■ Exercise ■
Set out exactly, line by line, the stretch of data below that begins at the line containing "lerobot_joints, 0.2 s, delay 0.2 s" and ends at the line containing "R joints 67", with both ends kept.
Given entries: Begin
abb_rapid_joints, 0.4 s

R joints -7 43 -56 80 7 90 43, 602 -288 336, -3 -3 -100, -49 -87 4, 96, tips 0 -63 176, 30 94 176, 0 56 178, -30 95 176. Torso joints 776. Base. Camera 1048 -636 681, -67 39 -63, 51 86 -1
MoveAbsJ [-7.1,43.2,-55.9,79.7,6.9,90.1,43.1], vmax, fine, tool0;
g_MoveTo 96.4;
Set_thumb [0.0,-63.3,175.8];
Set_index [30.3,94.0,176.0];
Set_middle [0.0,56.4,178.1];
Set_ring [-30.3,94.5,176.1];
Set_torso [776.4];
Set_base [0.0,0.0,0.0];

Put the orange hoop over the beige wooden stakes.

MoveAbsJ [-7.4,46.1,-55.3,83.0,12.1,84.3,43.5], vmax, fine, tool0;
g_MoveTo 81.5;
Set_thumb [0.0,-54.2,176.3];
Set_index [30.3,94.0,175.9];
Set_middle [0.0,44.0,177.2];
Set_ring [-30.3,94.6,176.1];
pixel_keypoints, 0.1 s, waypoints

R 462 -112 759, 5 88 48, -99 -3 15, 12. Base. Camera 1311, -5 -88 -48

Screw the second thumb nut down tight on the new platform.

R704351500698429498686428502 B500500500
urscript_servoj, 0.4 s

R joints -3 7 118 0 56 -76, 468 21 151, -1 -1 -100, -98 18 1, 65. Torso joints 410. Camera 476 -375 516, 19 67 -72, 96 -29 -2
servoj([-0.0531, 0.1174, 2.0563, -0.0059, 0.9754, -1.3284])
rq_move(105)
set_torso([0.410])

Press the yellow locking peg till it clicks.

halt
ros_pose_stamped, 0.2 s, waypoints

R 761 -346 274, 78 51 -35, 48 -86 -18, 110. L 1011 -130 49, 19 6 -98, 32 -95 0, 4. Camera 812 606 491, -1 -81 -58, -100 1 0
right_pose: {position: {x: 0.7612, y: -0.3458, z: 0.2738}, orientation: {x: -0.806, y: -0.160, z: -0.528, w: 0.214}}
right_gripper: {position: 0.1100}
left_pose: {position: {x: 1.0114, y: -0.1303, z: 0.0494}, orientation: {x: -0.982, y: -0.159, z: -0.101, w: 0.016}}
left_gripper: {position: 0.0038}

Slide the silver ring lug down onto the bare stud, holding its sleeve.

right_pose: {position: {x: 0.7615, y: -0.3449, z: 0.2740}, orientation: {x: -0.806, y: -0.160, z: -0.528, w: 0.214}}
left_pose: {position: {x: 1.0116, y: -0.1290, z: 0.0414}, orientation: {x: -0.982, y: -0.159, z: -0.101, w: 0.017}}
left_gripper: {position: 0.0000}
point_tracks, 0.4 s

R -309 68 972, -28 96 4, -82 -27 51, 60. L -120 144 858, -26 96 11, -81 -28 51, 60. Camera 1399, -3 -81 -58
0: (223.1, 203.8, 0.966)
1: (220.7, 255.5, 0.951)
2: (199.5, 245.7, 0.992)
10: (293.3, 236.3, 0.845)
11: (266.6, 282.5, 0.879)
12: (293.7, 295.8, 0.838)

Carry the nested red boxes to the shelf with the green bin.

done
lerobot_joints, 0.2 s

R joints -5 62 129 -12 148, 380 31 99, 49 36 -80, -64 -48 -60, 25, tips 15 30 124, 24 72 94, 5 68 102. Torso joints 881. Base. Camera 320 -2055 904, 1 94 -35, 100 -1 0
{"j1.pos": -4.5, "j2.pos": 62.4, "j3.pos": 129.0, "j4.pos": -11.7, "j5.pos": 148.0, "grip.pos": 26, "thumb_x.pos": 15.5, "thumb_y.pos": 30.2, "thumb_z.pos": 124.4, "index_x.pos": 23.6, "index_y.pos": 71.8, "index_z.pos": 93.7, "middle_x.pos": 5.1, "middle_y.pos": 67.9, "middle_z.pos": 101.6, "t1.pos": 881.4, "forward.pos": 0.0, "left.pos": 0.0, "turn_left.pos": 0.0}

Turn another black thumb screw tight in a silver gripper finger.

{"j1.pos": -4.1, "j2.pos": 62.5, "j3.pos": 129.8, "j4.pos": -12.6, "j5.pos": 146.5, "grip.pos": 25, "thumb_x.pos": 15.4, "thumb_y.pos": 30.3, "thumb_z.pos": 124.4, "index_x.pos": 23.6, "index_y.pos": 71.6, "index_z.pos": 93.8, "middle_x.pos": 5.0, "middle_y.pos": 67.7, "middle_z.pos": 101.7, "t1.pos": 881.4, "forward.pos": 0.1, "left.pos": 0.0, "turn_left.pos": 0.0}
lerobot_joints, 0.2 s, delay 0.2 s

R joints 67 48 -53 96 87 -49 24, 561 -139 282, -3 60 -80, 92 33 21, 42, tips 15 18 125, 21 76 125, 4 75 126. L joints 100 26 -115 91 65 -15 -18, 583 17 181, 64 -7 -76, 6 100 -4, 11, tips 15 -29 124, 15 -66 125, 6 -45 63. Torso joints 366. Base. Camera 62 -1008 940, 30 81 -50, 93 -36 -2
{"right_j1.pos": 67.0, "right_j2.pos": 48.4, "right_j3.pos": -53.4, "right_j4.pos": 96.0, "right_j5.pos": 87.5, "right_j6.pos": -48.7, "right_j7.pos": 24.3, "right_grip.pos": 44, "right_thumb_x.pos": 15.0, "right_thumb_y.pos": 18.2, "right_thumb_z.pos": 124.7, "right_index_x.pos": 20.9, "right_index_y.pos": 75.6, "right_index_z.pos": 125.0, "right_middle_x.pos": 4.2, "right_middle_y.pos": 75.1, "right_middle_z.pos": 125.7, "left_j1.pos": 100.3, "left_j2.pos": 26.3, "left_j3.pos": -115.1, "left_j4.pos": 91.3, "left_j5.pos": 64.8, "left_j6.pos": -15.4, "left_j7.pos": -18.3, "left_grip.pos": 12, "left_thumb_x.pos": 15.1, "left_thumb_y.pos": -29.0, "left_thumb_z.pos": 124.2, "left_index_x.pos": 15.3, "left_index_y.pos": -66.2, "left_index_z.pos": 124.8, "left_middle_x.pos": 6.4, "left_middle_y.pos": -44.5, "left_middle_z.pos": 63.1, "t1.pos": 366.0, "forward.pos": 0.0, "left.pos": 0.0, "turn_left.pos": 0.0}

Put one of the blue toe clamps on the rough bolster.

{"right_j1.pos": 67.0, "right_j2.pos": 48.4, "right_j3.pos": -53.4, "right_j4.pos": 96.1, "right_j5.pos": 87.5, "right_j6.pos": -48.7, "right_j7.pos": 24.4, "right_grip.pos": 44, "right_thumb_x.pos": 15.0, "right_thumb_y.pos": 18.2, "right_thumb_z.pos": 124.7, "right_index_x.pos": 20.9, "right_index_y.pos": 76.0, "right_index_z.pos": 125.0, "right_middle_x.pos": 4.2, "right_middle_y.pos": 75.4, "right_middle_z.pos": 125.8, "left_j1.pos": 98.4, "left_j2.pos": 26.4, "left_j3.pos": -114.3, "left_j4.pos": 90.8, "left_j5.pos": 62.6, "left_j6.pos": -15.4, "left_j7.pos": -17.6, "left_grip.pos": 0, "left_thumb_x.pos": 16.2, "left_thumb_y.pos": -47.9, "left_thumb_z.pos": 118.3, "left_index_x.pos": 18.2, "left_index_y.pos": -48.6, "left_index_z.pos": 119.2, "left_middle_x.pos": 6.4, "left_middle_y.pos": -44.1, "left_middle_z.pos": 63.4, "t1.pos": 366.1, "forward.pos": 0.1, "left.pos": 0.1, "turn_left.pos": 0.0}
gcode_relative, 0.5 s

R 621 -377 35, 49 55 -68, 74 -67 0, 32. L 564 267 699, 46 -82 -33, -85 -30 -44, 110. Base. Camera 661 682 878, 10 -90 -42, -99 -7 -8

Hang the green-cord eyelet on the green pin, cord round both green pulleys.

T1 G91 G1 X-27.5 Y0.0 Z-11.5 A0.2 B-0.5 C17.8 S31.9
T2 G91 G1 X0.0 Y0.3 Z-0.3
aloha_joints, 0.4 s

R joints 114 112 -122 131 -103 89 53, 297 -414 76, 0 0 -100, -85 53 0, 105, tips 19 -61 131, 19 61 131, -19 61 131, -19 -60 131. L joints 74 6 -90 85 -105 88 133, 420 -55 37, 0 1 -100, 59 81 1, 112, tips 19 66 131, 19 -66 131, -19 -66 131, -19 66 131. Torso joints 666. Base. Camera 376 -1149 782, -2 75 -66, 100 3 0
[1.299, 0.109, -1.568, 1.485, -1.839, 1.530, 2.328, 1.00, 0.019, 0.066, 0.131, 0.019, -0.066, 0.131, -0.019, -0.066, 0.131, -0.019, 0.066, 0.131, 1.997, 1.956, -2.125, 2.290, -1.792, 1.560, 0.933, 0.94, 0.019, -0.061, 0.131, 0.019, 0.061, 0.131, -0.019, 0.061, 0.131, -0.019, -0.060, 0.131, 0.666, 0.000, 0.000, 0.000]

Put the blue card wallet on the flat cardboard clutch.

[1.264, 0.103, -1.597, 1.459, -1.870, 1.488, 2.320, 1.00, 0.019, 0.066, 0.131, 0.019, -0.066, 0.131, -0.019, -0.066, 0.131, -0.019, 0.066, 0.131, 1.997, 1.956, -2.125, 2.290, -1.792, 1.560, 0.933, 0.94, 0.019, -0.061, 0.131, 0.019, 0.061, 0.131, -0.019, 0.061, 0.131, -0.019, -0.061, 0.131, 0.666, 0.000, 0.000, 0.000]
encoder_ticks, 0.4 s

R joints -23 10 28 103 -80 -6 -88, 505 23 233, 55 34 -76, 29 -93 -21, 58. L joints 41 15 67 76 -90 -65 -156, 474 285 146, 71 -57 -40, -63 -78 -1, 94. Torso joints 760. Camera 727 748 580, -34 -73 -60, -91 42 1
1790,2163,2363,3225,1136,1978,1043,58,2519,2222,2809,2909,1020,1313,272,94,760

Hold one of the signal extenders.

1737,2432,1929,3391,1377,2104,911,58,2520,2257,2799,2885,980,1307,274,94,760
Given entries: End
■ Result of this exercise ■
lerobot_joints, 0.2 s, delay 0.2 s

R joints 67 48 -53 96 87 -49 24, 561 -139 282, -3 60 -80, 92 33 21, 42, tips 15 18 125, 21 76 125, 4 75 126. L joints 100 26 -115 91 65 -15 -18, 583 17 181, 64 -7 -76, 6 100 -4, 11, tips 15 -29 124, 15 -66 125, 6 -45 63. Torso joints 366. Base. Camera 62 -1008 940, 30 81 -50, 93 -36 -2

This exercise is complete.